Even though previous crises have highlighted the dangers of leaving the WHO paralyzed and underfunded in a crowded global health governance landscape, states have been reluctant to grant the organisation more autonomy. Assessed contributions to the WHO’s budget, i.e. those it has full control over, have stagnated for decades and their overall share has plummeted to just over 15% of the total programme budget. While the 2005 revision of the IHR has been lauded by some for delegating greater responsibility to the WHO in health emergencies, a closer look at the provisions reveals that the decision-making power of the WHO and its Director-General remains significantly constrained. In some aspects, the rigorous procedures enshrined in the revised IHR make it more difficult for the WHO to take decisions quickly and autonomously, including when it comes to declaring a public health emergency of international concern (PHEIC), the highest level of alert for an infectious disease outbreak. Political conflict will also continue to impede the WHO's ability to fulfil its mandate, even with the US ready to repair relations under president-elect Joe Biden.

Will we build back better?

The UN Secretary-General, Antonio Guterres, has rightly declared the international response to the COVID-19 pandemic a failure.

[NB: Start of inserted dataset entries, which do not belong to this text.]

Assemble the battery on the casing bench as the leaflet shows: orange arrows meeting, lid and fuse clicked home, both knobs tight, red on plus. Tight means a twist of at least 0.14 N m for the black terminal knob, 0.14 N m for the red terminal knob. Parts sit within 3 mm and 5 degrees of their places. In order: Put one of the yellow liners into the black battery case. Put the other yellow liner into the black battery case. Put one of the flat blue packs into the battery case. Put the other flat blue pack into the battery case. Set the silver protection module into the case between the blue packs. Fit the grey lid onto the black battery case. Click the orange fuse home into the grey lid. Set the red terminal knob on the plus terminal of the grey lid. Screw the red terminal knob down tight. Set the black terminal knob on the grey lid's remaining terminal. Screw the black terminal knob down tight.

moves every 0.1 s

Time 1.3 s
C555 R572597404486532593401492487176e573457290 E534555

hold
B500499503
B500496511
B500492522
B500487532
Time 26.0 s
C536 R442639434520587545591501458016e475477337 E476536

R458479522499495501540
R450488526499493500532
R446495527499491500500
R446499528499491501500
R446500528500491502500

There is a gaping lack of imagination beyond national exit strategies. The WHO, in its current state, is unable to lead a high-level conversation on a truly global strategy to suppress the spread of the virus and national leaders have shown little interest in advancing this discussion. Where does this leave us in terms of the future outlook for global (health) governance?

For some observers, the COVID-19 experience is unlikely to galvanize significant change. So far, the pandemic has accelerated rather than halted the trend towards a more fragmented, physically constrained world, characterised by ramped up great power rivalry and vast economic inequality. Yet, as the sweeping scale of the COVID-19 crisis and its long-term implications become more apparent, calls to “build back better” are growing louder. In the past, radical global governance innovations – including the foundation of the UN – have often followed major global shocks.

COVID-19 has certainly been a large enough shock to expose the systemic fragilities of our globalised civilisation. Far beyond cross-border infection risks, these include the fallibility of just-in-time supply chains, the interdependence of our economies, the vulnerability of global food systems, and the effect of growing inequality on social cohesion between and within countries. COVID-19 has also served as a reminder that human health is closely linked to the health of the planet, with accelerating levels of deforestation, biodiversity destruction, and climate change driving the spread of zoonotic diseases and other health threats. The pandemic has also exacerbated global inequality, undoing years of progress in a matter of months, plunging millions into poverty, and threatening to unleash socio-economic turmoil which is almost guaranteed to spill across borders.

Addressing these issues will require, first and foremost, a realisation of how profoundly interconnected they are and how inadequate our legacy solutions have proven to be. It will also require a recognition that we are certain to face other and more challenging global risks than COVID-19. Pragmatic responses to the current crisis in global governance caution that calls for change must be grounded in political reality. But the very real prospect of global catastrophes worse than COVID-19 compels us to adopt a radical pragmatist position, recognising that “political reality must be grounded in physical reality,” and that building more effective governance solutions is not an option, but an imperative. Neither is it an impossibility. The future is open, change is inevitable, and political leaders – and the global ecumene at large – have real choices to make as critical climate negotiations in late 2021 loom into view. Such times of opportunity and challenge also invite more searching questions – above all, what exactly is it that we want to rebuild? And what might we want to change or leave behind? In other words, we must ensure that this momentous decade is one of building “forward” rather than “backward”.